MILANO – Nel giro dei prossimi cinque anni, al traino del fotovoltaico installato sui tetti delle case private e sui capannoni industriali, la capacità produttiva di energia da fonti rinnovabili balzerà del 50%. Ne è convinta l’Agenzia internazionale per l’energia, che però solleva un problema: non sarà comunque abbastanza per fermare il riscaldamento globale. E un altro studio scientifico, questa volta prodotto dal Joint Research Centre dell’Unione europea, dice che il percorso potrà ancora accelerare quando i policymaker del Vecchio continente – e i cittadini – prenderanno coscienza di un altro fenomeno: che ad oggi l’acqua che serve ad ogni europeo per tenere accesa la luce un giorno arriva a riempire quattro vasche da bagno.

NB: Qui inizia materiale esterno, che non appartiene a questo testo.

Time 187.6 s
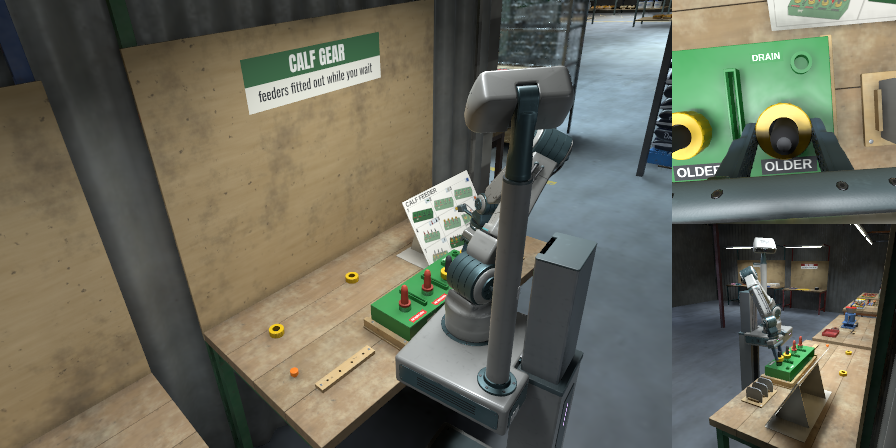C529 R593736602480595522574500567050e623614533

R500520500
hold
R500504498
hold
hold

A tanto, ben 1.300 litri a testa, ogni giorno, ammonta infatti il fabbisogno di acqua assorbito dai processi di generazione di elettricità. E in questo panorama, il peso degli impianti a carbone, a gas o nucleari disseminati per l’Europa è determinante. Un fattore che – sintetizza Bloomberg – non può che accrescere la consapevolezza di urgenza per una rapida transizione verso fonti alternative. “L’Europa dovrebbe tenere in considerazione il consumo di acqua nel formulare le sue politiche energetichevolte a decarbonizzare e aumentare il ricorso alle rinnovabili nelle fonti energetiche”, ha scritto il team di ricerca guidato da Davy Vanham. D’altra parte, gli impianti a combustibili fossili e nucleari pesano per il 30% dell’acqua necessaria a produrre energia consumata in Europa, contro l’1,7% combinato delle rinnovabili quali eolico, solare ed idroelettrico (quello che sfrutta i corsi naturali, ovviamente diverso è il discorso per quel che riguarda la legna e l’idroelettrico formao con dighe e laghi artificiali).

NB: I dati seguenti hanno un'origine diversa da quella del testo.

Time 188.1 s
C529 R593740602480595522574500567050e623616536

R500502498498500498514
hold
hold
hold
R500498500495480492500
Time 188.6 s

Secondo l’Iea, a livello globale la capacità elettrica a fonte verde salirà di 1,2 terawatt (TW) entro il 2024, dai 2,5 TW dell’anno scorso, ovvero l’equivalente della totalità della capacità installata negli Stati Uniti. Il fotovoltaico peserà per circa il 60% di questa crescita, mentre l’eolico onshore (quello su terraferma) aggiungerà un altro 25% dei progressi. La quota complessiva delle rinnovabili nella generazione dovrebbe quindi passare dall’attuale 26% al 30%.

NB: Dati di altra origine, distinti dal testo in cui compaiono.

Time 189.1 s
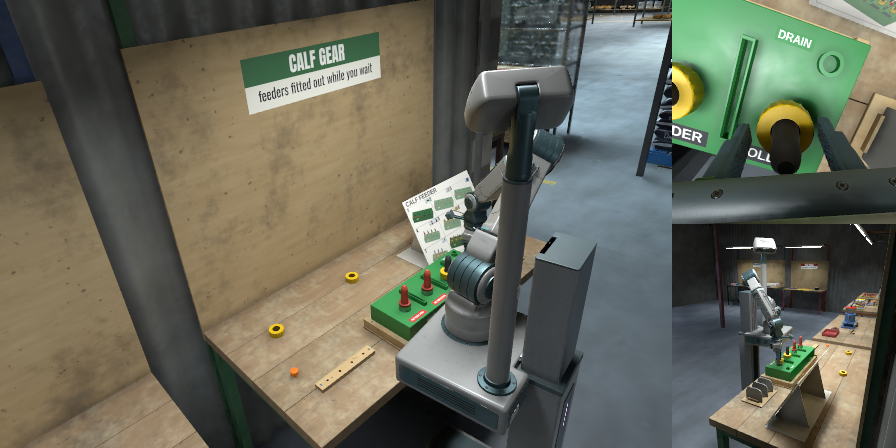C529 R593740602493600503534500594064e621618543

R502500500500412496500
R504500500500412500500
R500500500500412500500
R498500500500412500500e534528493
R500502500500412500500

Rispetto alle prospettive tracciate l’anno scorso, spiega l’Agenzia, a far alzare l’asticella dello sviluppo delle rinnovabili sono stati i cali dei costi di produzione ma anche – si riconosce – alcune politiche governative più efficaci. “Le rinnovabili sono giò oggi la seconda fonte d’energia al mondo, ma il loro sviluppo deve ancora accelerare se vogliamo raggiungere obiettivi di lungo termine in tema di clima, qualità dell’aria e accesso all’energia”, ha spiegato Fatih Birol dell’Agenzia. “Con il calo dei costi – ha aggiunto – abbiamo un crescente incentivo a sviluppare la crescita del fotovoltaico”.

In molti Paesi, d’altra parte, già oggi il costo di una generazione diffusa di elettricità dai pannelli solari è sotto i prezzi elettrici della rete tradizionale. E secondo il rapporto i costi scenderanno ancora in un range compreso tra il 15 e il 35% nell’orizzonte al 2024, facendone la tecnologia più attraente. Il report non dimentica però di chiedere riforme dal punto di vista delle regole e delle tariffe, perché la crescita del pannello sia realmente sostenibile senza generare sbalzi nel mercato elettrico che alla fine rischiano di diventare costi maggiori per tutti.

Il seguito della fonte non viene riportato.